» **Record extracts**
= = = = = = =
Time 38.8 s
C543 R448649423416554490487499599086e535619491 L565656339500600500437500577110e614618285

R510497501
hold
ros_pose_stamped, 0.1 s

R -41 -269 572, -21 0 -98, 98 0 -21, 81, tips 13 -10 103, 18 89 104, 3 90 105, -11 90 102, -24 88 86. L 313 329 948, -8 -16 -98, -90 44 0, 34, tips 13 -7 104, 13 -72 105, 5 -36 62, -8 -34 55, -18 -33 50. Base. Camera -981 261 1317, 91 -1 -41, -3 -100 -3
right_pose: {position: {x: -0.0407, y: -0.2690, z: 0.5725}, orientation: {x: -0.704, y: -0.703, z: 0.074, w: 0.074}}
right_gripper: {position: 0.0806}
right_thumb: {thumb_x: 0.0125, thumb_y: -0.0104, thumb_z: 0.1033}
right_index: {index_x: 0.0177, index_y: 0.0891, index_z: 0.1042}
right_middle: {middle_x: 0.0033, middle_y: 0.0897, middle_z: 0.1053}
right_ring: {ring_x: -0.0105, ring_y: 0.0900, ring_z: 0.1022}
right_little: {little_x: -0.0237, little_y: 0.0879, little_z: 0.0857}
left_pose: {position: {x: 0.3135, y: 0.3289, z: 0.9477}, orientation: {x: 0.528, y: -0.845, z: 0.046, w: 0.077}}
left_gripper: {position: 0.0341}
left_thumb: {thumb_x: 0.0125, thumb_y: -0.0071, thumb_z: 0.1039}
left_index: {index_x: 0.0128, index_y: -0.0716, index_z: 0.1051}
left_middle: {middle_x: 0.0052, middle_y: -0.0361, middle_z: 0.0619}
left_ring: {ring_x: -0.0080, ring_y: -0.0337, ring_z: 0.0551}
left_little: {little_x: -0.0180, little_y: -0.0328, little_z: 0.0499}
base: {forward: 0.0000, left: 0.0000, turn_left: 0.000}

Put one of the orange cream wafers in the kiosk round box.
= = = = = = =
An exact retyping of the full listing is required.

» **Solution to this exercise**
Time 38.8 s
C543 R448649423416554490487499599086e535619491 L565656339500600500437500577110e614618285

R510497501
hold
ros_pose_stamped, 0.1 s

R -41 -269 572, -21 0 -98, 98 0 -21, 81, tips 13 -10 103, 18 89 104, 3 90 105, -11 90 102, -24 88 86. L 313 329 948, -8 -16 -98, -90 44 0, 34, tips 13 -7 104, 13 -72 105, 5 -36 62, -8 -34 55, -18 -33 50. Base. Camera -981 261 1317, 91 -1 -41, -3 -100 -3
right_pose: {position: {x: -0.0407, y: -0.2690, z: 0.5725}, orientation: {x: -0.704, y: -0.703, z: 0.074, w: 0.074}}
right_gripper: {position: 0.0806}
right_thumb: {thumb_x: 0.0125, thumb_y: -0.0104, thumb_z: 0.1033}
right_index: {index_x: 0.0177, index_y: 0.0891, index_z: 0.1042}
right_middle: {middle_x: 0.0033, middle_y: 0.0897, middle_z: 0.1053}
right_ring: {ring_x: -0.0105, ring_y: 0.0900, ring_z: 0.1022}
right_little: {little_x: -0.0237, little_y: 0.0879, little_z: 0.0857}
left_pose: {position: {x: 0.3135, y: 0.3289, z: 0.9477}, orientation: {x: 0.528, y: -0.845, z: 0.046, w: 0.077}}
left_gripper: {position: 0.0341}
left_thumb: {thumb_x: 0.0125, thumb_y: -0.0071, thumb_z: 0.1039}
left_index: {index_x: 0.0128, index_y: -0.0716, index_z: 0.1051}
left_middle: {middle_x: 0.0052, middle_y: -0.0361, middle_z: 0.0619}
left_ring: {ring_x: -0.0080, ring_y: -0.0337, ring_z: 0.0551}
left_little: {little_x: -0.0180, little_y: -0.0328, little_z: 0.0499}
base: {forward: 0.0000, left: 0.0000, turn_left: 0.000}

Put one of the orange cream wafers in the kiosk round box.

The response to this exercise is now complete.